Cuando el sábado, el más que guapo amigo veneciano de mi chico, se ofreció a conseguirnos invitaciones para el baile de carnaval del Café Florian, y a acompañarme a elegir un vestido y su correspondiente máscara, empecé a flotar; volver a Venecia, disfrutar de sus campos, sus puentes, sus burbujeantes spritzs, participar de una de las fiestas más elegantes y decadentes del mundo...


Para mí, que no me veo disfrutando del ondulante movimiento de caderas de las brasileñas, y con la sensación -perdónenme Cádiz y Tenerife- de que los carnavales nacionales son más accesibles, el carnaval de Venecia es el carnaval, por tradición, estética y sobre todo porque se desarrolla en una ciudad tan
mágica y misteriosa como el escenario vivo de un sueño.

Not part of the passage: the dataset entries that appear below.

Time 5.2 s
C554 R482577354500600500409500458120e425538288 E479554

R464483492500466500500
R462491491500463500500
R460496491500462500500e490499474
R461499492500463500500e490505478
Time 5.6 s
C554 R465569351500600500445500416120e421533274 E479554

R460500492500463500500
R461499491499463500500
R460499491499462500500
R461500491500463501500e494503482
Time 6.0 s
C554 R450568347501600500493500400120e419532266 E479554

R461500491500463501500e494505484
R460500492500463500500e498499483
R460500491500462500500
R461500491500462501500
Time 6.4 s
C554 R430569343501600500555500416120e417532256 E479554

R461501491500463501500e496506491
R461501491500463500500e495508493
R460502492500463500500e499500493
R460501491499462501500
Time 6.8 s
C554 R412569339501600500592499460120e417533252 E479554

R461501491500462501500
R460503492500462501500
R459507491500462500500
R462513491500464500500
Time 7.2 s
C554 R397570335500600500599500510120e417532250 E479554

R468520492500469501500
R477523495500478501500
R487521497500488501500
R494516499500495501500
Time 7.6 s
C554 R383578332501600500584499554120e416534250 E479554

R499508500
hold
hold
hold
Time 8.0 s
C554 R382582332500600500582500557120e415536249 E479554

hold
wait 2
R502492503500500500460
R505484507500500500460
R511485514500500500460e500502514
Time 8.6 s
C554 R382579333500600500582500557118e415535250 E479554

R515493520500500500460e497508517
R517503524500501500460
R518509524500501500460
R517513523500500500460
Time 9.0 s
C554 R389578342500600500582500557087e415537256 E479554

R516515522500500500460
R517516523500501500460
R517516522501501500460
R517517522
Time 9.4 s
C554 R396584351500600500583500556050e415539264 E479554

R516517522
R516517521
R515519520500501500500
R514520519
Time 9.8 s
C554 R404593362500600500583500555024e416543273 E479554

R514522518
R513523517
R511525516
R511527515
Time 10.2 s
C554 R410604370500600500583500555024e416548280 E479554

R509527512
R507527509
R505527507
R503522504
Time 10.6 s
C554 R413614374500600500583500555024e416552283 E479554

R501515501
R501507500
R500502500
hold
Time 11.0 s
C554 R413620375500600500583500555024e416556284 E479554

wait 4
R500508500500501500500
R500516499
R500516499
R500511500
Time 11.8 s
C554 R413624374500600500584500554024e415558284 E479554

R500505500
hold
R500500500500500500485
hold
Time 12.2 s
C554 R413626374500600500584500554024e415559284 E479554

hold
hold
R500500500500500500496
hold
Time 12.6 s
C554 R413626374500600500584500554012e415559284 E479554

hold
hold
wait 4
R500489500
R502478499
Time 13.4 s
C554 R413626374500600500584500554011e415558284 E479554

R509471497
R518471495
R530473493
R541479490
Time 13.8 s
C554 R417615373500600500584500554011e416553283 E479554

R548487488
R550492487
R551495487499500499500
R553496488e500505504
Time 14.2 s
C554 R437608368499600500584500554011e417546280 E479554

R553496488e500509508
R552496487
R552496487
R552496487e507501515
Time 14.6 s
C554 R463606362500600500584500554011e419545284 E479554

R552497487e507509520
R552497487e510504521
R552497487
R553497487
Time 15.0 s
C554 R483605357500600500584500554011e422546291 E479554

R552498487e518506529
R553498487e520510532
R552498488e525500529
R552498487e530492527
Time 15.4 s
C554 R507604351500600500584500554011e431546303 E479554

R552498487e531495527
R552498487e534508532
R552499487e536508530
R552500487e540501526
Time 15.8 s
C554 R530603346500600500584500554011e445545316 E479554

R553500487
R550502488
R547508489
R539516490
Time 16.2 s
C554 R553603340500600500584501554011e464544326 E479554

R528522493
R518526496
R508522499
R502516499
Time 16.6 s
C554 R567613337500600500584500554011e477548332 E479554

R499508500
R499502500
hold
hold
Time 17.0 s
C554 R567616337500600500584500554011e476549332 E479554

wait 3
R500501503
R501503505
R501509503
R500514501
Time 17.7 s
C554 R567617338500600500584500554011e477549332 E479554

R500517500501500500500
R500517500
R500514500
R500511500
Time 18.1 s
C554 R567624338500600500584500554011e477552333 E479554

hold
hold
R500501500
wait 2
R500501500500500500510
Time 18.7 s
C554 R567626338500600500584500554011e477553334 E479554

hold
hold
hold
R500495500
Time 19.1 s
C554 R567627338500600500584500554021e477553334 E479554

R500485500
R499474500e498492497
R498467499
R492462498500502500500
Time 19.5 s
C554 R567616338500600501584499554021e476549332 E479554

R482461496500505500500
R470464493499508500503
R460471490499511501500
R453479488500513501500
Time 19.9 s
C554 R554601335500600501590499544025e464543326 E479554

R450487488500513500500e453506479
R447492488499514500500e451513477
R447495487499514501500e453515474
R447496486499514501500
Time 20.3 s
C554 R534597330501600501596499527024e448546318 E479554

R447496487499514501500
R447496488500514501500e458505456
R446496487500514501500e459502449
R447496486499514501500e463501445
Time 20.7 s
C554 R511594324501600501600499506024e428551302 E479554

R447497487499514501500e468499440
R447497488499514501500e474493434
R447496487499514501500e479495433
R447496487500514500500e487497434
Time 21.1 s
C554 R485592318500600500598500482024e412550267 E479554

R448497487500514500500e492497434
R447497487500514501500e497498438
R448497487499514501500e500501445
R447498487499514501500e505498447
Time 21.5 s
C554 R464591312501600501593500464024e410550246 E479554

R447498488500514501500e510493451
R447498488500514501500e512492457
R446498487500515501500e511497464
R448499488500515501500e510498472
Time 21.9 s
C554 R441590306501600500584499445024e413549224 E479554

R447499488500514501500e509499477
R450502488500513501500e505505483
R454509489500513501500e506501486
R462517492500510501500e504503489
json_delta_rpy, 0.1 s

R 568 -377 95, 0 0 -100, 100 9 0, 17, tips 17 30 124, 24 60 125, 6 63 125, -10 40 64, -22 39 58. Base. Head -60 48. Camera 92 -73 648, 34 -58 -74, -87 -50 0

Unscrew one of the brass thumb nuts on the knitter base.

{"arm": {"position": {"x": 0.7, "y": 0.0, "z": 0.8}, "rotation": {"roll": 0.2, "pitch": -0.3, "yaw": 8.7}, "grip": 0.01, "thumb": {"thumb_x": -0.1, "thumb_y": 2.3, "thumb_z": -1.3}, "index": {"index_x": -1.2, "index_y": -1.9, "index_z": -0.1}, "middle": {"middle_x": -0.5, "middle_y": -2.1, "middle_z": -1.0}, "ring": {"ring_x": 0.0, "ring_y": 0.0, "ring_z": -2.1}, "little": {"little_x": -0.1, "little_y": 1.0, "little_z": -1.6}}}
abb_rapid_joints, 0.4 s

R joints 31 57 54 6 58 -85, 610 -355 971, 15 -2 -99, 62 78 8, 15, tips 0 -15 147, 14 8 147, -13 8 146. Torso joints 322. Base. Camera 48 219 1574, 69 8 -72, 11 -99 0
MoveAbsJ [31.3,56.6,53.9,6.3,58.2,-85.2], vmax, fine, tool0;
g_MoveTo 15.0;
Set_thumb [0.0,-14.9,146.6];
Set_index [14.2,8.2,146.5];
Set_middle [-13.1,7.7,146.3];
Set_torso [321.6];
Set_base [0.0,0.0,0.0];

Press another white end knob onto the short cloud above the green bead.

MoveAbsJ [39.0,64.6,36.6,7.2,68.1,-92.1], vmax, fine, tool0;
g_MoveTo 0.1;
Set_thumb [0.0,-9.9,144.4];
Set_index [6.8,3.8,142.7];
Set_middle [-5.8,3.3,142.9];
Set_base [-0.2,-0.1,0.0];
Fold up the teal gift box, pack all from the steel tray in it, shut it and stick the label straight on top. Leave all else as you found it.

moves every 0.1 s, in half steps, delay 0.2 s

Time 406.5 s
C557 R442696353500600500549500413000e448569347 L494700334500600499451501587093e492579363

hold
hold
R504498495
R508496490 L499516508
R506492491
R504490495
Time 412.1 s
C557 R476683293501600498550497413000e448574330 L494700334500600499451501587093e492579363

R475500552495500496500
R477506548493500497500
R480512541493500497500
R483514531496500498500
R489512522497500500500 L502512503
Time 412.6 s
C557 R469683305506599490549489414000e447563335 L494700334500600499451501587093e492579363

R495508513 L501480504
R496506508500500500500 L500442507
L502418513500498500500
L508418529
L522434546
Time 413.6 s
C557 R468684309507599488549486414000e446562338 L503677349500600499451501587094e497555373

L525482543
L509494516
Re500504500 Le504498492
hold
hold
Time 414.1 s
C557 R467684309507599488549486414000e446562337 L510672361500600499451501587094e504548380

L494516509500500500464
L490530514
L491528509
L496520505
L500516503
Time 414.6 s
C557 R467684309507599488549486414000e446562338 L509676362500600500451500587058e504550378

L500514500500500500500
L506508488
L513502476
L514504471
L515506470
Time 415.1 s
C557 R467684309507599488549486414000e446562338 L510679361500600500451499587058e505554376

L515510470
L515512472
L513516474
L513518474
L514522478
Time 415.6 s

Vestir un voluptuoso traje de seda brocada hasta los pies, maquillarme como si fuese a salir a escena para cubrirme después el rostro con una de esas maravillosas máscaras que parecen sonreírte desde todas las esquinas de la ciudad, jugar a no ser yo, abandonar los miedos y prejuicios y ser por una noche tan hermosa como desee, tan libre como quiera y sobre todo tan misteriosa como esas enigmáticas mujeres que bailan cortejadas en bellísimos palazzos iluminados por miles de velas y arañas de cristal de Murano, es una de mis fantasías más antigua y delirante. Ya sé que suena cursi pero es mi fantasía ¿no?

Y en eso se va a quedar, la burbuja de sedas, máscaras y góndolas, se ha pinchado, cuando quieres a alguien sus proyectos son tus proyectos y si va camino de convertirse en un sabio oficial de no sé bien que complicadísimo proceso de calidad, y debe presentar un imponente trabajo el mismísimo miércoles de ceniza, habrá quedarse ¿no?

Buscaré un antifaz para desquitarme.

1 comentario :

  1. Qué lástima, jejejeje. Pero el deber es el deber, verdad?

    De todos modos, para la próxima así o como sea... no necesitas un fotógrafo? Jejejeje.